Sectores importantes de las minorías negras se sienten traicionados por ese contrato social que al menos para ellos ya no existe, que no les permite mantener un trabajo digno, que les hizo perder la vivienda cuando no pudieron afrontar la hipoteca basura que les vendieron con canto de sirena hace algo más de diez años, cuando el coronavirus los mató proporcionalmente más que a los blancos, cuando quedaron sin trabajo por la pandemia.

Lo que colmó el vaso fue ver a un policía blanco matar en cámara lenta a George Floyd solo por ser negro, en esos interminables ocho minutos sin que nadie, nadie, nadie, lo parase. Los blancos que participan en las movilizaciones lo hacen por solidaridad de principios y también por ser afectados, como jóvenes, por la abrupta desaparición de las fuentes de trabajo que ha significado el coronavirus en Estados Unidos, con casi 40 millones de solicitudes de subsidios por desempleo.

La ruptura de cristales, la quema de patrulleros y el saqueo de tiendas no son el centro de las manifestaciones. El centro es el reclamo del cese de la represión por motivos étnicos. Las expresiones que ahora concitan el interés de los medios deriva del hecho que son expresiones espontáneas, sin organizaciones políticas que las conduzcan. Son, en sus excesos, una expresión de la ruptura del contrato social. “Ustedes” no cumplieron, “nosotros” tampoco, en el razonamiento pasado en limpio que la mayoría de esa fracción de los manifestantes no puede llegar a expresar en esos términos. Es una forma nebulosa de expresar un sentimiento antisistema, un síntoma de algo más profundo que la fingida moralina de los medios se esfuerza en no reconocer.
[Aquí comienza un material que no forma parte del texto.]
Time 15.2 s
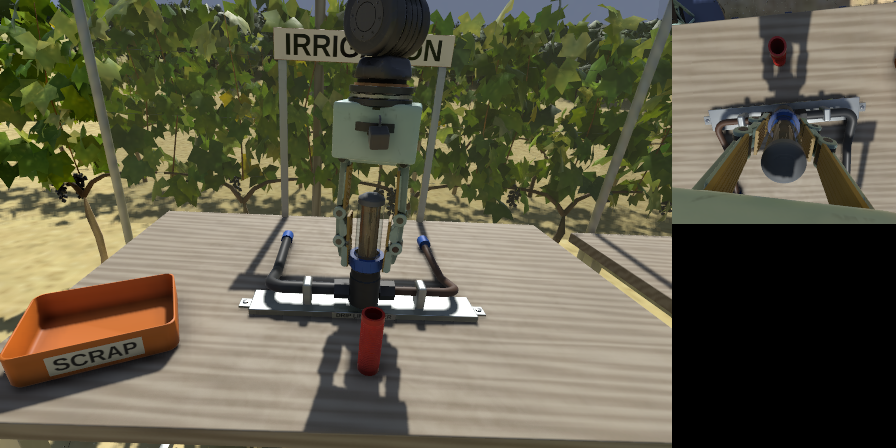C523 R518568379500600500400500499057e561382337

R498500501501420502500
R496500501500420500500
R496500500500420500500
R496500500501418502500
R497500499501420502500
No sabemos cómo terminarán las movilizaciones, qué enseñanzas le dejará al pueblo que participa, qué avances podrán lograr los afroamericanos y como se articularán sus demandas con los cambios en la conciencia política que estas simultáneas crisis dejarán sobre el resto de los ciudadanos. China ya está en una etapa de pos pandemia y Estados Unidos en su peor momento, sin horizonte claro de cuándo y cómo salir de la etapa de altos contagios diarios. Por un lado, éstos decrecen en Nueva York, pero se aceleran en otras zonas previamente de baja infección. Con el agravamiento de la situación económica como consecuencia de la pandemia y tendencias previas que lo refuerzan, sumando el caos político que producen las manifestaciones contra la discriminación racial, hacer pronósticos es poco serio. A nivel económico de seguro no será rosa. Esperamos que los sufrimientos actuales permitan el surgimiento de organizaciones que con su acción logren hacer avanzar el grado de conciencia política sobre los problemas subyacentes y ocultos, en Estados Unidos y en el resto del mundo.